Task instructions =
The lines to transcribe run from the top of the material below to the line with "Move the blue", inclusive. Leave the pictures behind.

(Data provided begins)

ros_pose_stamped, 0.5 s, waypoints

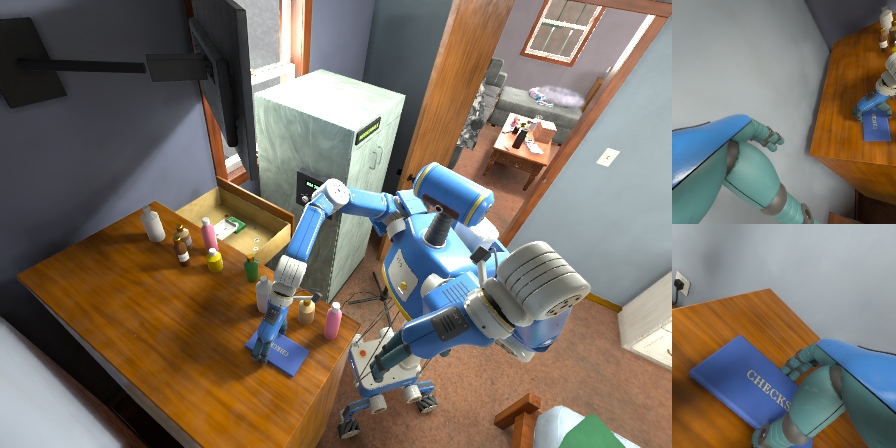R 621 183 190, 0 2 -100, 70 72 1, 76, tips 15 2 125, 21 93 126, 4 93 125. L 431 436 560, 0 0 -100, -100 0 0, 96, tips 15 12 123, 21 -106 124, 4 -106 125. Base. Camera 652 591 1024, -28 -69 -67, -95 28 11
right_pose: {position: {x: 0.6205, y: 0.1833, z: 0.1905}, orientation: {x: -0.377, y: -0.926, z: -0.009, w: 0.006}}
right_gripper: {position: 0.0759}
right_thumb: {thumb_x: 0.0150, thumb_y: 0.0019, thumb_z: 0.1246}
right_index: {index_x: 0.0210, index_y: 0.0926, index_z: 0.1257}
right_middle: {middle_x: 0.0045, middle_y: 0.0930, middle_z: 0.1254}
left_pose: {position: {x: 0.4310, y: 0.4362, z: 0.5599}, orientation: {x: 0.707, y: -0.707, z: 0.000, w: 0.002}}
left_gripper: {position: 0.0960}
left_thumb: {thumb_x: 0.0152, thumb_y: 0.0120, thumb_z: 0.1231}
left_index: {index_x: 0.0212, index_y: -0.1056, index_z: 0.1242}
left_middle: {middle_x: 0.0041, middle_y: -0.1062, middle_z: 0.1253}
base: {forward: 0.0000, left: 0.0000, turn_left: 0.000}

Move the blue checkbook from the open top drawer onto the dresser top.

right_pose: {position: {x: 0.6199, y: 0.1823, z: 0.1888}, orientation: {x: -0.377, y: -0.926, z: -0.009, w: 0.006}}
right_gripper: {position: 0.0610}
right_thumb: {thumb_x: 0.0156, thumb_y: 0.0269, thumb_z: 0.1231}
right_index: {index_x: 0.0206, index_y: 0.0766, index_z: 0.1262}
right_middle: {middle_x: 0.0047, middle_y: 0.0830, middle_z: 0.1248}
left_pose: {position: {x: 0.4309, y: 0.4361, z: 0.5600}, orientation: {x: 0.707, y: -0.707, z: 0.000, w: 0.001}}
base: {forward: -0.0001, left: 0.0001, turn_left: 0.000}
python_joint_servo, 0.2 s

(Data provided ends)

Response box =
ros_pose_stamped, 0.5 s, waypoints

R 621 183 190, 0 2 -100, 70 72 1, 76, tips 15 2 125, 21 93 126, 4 93 125. L 431 436 560, 0 0 -100, -100 0 0, 96, tips 15 12 123, 21 -106 124, 4 -106 125. Base. Camera 652 591 1024, -28 -69 -67, -95 28 11
right_pose: {position: {x: 0.6205, y: 0.1833, z: 0.1905}, orientation: {x: -0.377, y: -0.926, z: -0.009, w: 0.006}}
right_gripper: {position: 0.0759}
right_thumb: {thumb_x: 0.0150, thumb_y: 0.0019, thumb_z: 0.1246}
right_index: {index_x: 0.0210, index_y: 0.0926, index_z: 0.1257}
right_middle: {middle_x: 0.0045, middle_y: 0.0930, middle_z: 0.1254}
left_pose: {position: {x: 0.4310, y: 0.4362, z: 0.5599}, orientation: {x: 0.707, y: -0.707, z: 0.000, w: 0.002}}
left_gripper: {position: 0.0960}
left_thumb: {thumb_x: 0.0152, thumb_y: 0.0120, thumb_z: 0.1231}
left_index: {index_x: 0.0212, index_y: -0.1056, index_z: 0.1242}
left_middle: {middle_x: 0.0041, middle_y: -0.1062, middle_z: 0.1253}
base: {forward: 0.0000, left: 0.0000, turn_left: 0.000}

Move the blue checkbook from the open top drawer onto the dresser top.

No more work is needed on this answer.